También encontré los rituales de otros escritores como el gran Honoré de Balzac que bebía enormes cantidades de café, convencido de que estimulaba su imaginación; Víctor Hugo, en cambio, pedía que le ocultaran la ropa para no salir de casa y obligarse a escribir; Marcel Proust era escribir de noche, en una habitación con paredes recubiertas de corcho para aislar el ruido y evitar distracciones; y Stephen King acostumbra a escribir todos los días alrededor de dos mil palabras, incluso cuando no se siente inspirado.

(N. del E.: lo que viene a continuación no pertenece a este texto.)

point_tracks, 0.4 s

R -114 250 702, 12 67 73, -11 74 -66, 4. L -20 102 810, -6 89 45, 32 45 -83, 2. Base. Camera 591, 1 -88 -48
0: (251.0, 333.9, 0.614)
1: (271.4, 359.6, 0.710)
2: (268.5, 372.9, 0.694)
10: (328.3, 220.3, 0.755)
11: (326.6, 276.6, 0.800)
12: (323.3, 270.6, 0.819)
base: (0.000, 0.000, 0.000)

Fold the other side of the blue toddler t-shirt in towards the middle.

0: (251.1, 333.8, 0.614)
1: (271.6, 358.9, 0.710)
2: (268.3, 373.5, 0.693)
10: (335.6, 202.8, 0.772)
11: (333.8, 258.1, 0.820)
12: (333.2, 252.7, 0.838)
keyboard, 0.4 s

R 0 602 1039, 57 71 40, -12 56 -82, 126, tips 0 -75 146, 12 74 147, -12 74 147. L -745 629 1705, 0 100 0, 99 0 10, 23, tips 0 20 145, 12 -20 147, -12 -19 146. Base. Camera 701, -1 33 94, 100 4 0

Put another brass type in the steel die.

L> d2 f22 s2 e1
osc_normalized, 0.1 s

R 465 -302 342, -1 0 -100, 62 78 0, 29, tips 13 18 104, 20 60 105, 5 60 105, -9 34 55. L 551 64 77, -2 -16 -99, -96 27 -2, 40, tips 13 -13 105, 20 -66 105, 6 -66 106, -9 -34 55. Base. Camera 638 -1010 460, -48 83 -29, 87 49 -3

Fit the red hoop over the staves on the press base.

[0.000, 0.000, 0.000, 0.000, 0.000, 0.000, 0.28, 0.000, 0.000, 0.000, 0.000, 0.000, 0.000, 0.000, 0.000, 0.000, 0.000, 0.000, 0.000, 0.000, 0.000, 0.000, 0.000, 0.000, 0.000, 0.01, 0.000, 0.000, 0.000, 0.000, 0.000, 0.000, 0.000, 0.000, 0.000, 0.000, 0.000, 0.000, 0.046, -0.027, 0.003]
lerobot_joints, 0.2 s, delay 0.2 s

Entre las recomendaciones más comunes para vencer la hoja en blanco se encuentran: fijar un horario; tener un espacio definido, libre de interrupciones; encontrar una señal para iniciar un texto —puede ser escuchar la música de nuestra preferencia, usar un cuaderno especial, o preparar una bebida—; y detener la escritura cuando la mente y el cuerpo estén agotados. Considero que el mejor ritual es aquel que abre de par en par la puerta de entrada a la escritura. Vencer la hoja en blanco se logra gracias a la disciplina y la constancia, que resultan más eficaces que esperar horas a que llegue la tan ansiada inspiración. Al respecto, Pablo Picasso expresó: "La inspiración existe, pero tiene que encontrarte trabajando." La idea es empezar y todo fluye hasta, por fin, tener un texto.

Tal vez, después de todo, aquella mujer tenía razón: escribir es lo más fácil del mundo. Pero solo lo dice quien nunca se ha sentado, de verdad, frente a la hoja en blanco.